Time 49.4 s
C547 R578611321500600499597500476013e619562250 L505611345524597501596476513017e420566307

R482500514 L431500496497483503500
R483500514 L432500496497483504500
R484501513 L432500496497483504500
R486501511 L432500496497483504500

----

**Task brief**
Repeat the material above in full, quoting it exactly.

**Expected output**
Time 49.4 s
C547 R578611321500600499597500476013e619562250 L505611345524597501596476513017e420566307

R482500514 L431500496497483503500
R483500514 L432500496497483504500
R484501513 L432500496497483504500
R486501511 L432500496497483504500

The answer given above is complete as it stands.